DISQUE DENÚNCIA ELEITORAL 2014


segunda-feira, 11 de agosto de 2014

Solução final da questão Palestina

Berenice Bento*

Há imagens que ficam grudadas em nossas retinas.  Não nos abandonam. Ao longo dos últimos dias, os corpos de crianças, mulheres e civis palestinos assassinados pelo exército de Israel, o grito de dor das pessoas em volta de minúsculos corpos, fez com a imagem saísse da retina e fosse para a alma. Às vezes choramos juntos, nos solidarizamos com a dor do outro que está tão longe de nós e nos perguntamos: o que é isso? É uma guerra, dirão alguns.

Este foi o tom da resposta do Sr. Yigal Palmor, porta-voz do Ministério das Relações Exteriores de Israel, ao defender o legítimo direito de Israel a se proteger dos ataques do Hamas. Ele afirmou que se Israel não tivesse desenvolvido um eficiente sistema antimísseis, de ataque e defesa, com certeza estaria convivendo com corpos de israelitas nas ruas de Tel Aviv.

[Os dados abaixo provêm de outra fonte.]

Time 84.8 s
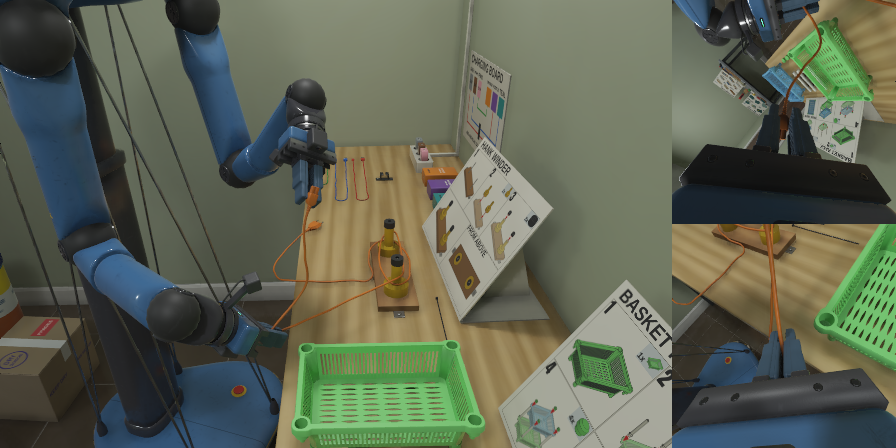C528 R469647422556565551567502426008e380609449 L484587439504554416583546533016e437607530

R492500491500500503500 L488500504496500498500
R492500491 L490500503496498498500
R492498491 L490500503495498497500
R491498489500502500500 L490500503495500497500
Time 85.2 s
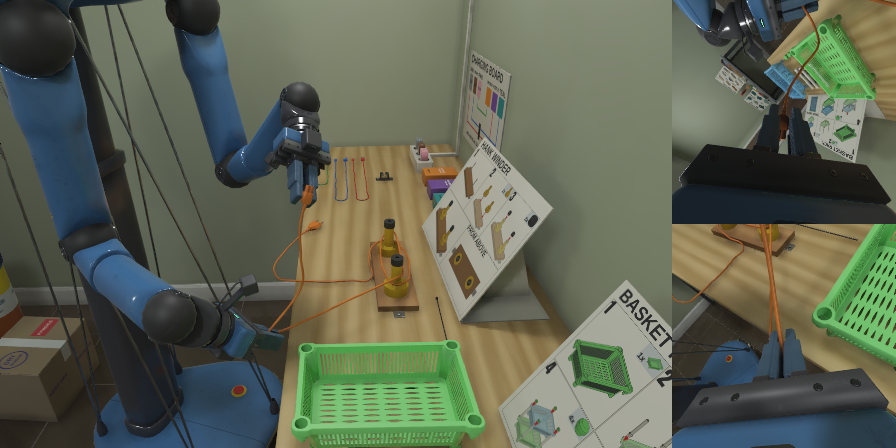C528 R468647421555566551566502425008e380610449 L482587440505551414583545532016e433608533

Depois de sua defesa, eu passei a ter certeza daquilo que muitos já sabem. Israel está praticando crime contra a humanidade. Estamos assistindo, nos sofás de nossas casas, a uma política deliberada de extermínio de um povo.  Ora, se Israel tem este aparato bélico tão preciso, que consegue interceptar os foguetes do Hamas, por que não se limita a matar os soldados? A contabilidade: quase de 1500 palestinos assassinados.  Do lado de Israel: 57 soldados.

Por mais que pareça estranho, existe uma ética na guerra que se fundamenta em não assassinar civis. Então, concordando com o Sr. Yigal Palmor, o Estado de Israel é eficiente em seu objetivo: eliminar o povo Palestino porque para eles cada Palestino é um terrorista de fato ou em potencial. Como apontou uma parlamentar israelense, o objetivo de Israel deve ser a eliminação total de mães e filhos palestinos, para evitar a propagação deste “serpentário”.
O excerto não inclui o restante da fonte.